Along the way he discovered that reading broadly was the best way to get to the bottom of things—and therefore the best way to get better at his job.
The White House will reportedly reveal a ‘sweeping’ AI executive order on October 30
The US government seems like it is going to step into the AI regulation arena:
The Biden Administration is reportedly set to unveil a broad executive order on artificial intelligence next week. According to The Washington Post, the White House’s “sweeping order” would use the federal government’s purchasing power to enforce requirements on AI models before government agencies can use them. The order is reportedly scheduled for Monday, October 30, two days before an international AI Safety Summit in the UK.

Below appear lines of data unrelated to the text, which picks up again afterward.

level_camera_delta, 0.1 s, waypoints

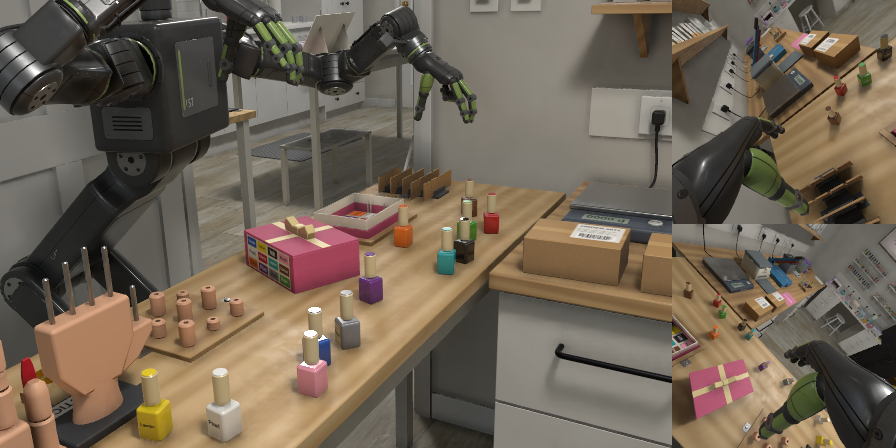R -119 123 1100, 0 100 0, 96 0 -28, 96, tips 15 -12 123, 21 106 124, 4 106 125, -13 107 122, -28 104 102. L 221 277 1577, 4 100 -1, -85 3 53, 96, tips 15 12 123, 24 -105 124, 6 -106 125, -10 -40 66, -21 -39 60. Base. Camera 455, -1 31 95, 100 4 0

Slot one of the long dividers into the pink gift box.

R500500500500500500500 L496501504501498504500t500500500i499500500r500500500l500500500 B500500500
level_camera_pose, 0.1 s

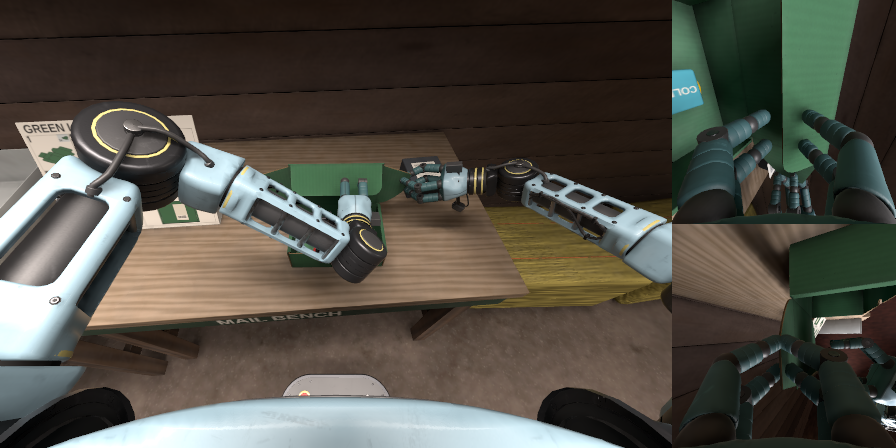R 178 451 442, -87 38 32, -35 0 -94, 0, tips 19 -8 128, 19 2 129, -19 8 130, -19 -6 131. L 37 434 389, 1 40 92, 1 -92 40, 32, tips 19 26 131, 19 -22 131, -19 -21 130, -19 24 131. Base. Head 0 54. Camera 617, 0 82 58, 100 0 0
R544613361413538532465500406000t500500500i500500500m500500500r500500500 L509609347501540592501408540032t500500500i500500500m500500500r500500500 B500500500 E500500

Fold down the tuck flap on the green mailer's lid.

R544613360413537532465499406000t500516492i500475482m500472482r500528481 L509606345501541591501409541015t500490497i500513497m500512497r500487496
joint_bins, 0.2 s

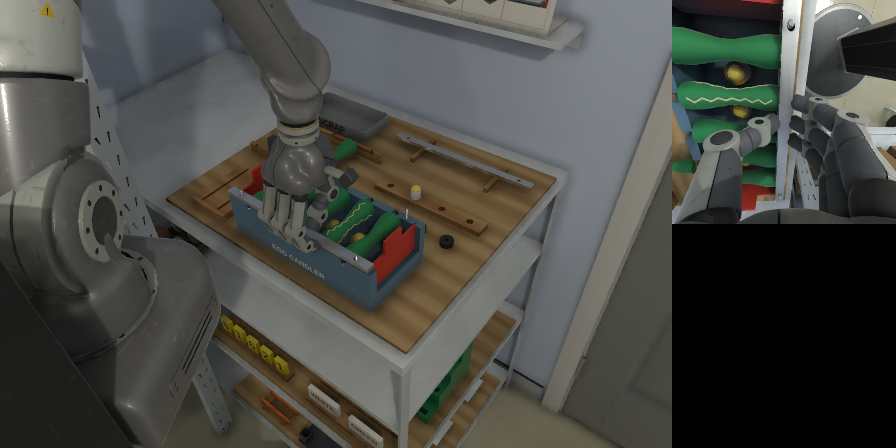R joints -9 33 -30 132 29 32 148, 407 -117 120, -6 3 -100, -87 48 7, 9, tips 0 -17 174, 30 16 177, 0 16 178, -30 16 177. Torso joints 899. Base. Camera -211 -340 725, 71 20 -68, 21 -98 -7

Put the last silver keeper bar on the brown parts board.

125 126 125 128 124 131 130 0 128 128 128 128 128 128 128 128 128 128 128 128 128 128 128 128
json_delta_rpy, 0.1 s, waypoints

OpenAI forms team to study ‘catastrophic’ AI risks, including nuclear threats
If you’re worried about the risks of AI, then you’re not alone. OpenAI is with, and has created a new team to evaluate and protect against the risks of AI, including what it is calling “catastrophic risks.”

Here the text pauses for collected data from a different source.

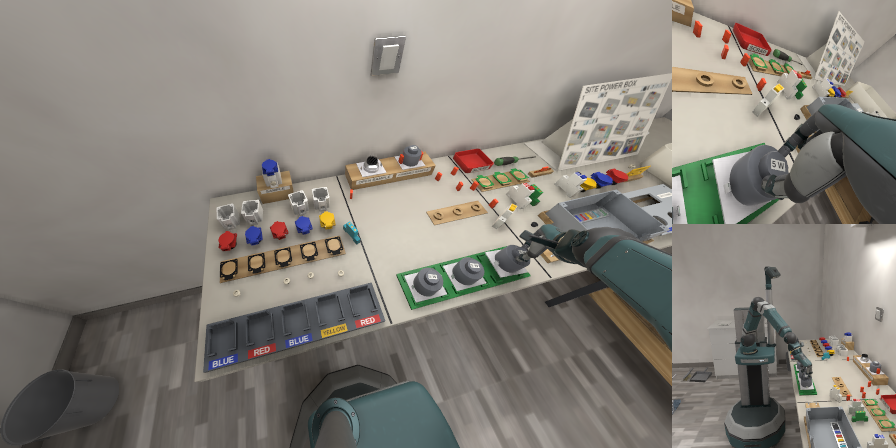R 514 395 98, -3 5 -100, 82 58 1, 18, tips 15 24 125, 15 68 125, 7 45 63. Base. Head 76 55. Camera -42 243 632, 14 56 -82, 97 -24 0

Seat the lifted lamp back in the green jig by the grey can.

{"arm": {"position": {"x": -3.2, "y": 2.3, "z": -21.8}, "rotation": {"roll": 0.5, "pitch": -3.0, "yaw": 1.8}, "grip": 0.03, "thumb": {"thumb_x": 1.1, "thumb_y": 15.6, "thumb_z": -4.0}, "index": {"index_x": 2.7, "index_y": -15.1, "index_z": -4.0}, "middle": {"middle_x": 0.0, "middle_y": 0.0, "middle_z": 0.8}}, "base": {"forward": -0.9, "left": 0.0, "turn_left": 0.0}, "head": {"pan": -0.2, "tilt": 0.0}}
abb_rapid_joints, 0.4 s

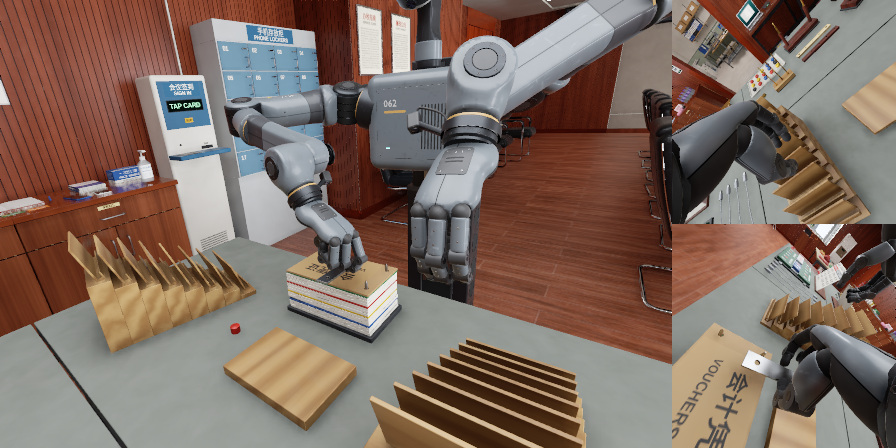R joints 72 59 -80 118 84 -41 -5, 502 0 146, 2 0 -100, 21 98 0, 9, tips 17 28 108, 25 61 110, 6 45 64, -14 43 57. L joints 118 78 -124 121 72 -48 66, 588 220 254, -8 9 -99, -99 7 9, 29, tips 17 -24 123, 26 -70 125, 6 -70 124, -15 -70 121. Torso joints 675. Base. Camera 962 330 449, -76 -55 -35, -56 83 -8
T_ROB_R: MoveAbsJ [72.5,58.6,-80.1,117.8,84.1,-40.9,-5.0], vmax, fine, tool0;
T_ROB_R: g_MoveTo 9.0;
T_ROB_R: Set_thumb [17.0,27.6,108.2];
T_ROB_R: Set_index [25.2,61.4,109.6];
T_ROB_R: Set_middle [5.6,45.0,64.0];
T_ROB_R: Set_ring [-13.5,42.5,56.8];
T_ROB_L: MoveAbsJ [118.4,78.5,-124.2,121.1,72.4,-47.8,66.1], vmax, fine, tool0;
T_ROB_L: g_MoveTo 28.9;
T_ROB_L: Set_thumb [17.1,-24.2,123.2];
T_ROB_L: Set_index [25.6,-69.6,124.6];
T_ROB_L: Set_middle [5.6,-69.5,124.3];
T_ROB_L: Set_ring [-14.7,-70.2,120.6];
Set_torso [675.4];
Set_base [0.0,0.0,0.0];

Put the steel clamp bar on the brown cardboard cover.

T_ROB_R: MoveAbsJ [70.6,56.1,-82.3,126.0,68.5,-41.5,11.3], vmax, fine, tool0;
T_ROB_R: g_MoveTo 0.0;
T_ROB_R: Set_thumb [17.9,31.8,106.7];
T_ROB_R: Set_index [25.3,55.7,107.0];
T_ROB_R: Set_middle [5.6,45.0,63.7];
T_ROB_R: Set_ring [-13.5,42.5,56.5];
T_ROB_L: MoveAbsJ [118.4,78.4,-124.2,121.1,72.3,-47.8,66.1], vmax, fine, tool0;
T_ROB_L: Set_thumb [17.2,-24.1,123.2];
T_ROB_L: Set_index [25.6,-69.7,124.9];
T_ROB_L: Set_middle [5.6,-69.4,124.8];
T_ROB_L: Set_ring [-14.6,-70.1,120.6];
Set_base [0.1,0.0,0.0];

The team, called Preparedness, will be led by Aleksander Madry, the director of MIT’s Center for Deployable Machine Learning. (Madry joined OpenAI in May as “head of Preparedness,” according to LinkedIn.) Preparedness’ chief responsibilities will be tracking, forecasting and protecting against the dangers of future AI systems, ranging from their ability to persuade and fool humans (like in phishing attacks) to their malicious code-generating capabilities.
Watch This Guy Work, and You’ll Finally Understand the TikTok Era
Content creation and algorithms.
The creator economy is projected to be worth $480 billion by 2027. In many ways, that figure represents an enormous redistribution of wealth: a tide of ad dollars and other revenue ebbing away from established studios and publishers, and flooding toward individual creators and the technology giants that host their work. But the corporations are the only ones on a secure footing in this arrangement. If individual creators want to stay afloat for longer than a brief moment, they still need managers to help them navigate the algorithmic churn.
Other Useful Finds
Anki Flashcards
I’ve been testing out using flashcards for remembering things, and putting a few things in Anki:
Anki is a program which makes remembering things easy. Because it's a lot more efficient than traditional study methods, you can either greatly decrease your time spent studying, or greatly increase the amount you learn.
I’ve used flashcards frequently when studying for exams or learning languages, but now this is just for general purpose learning. Probably long overdue.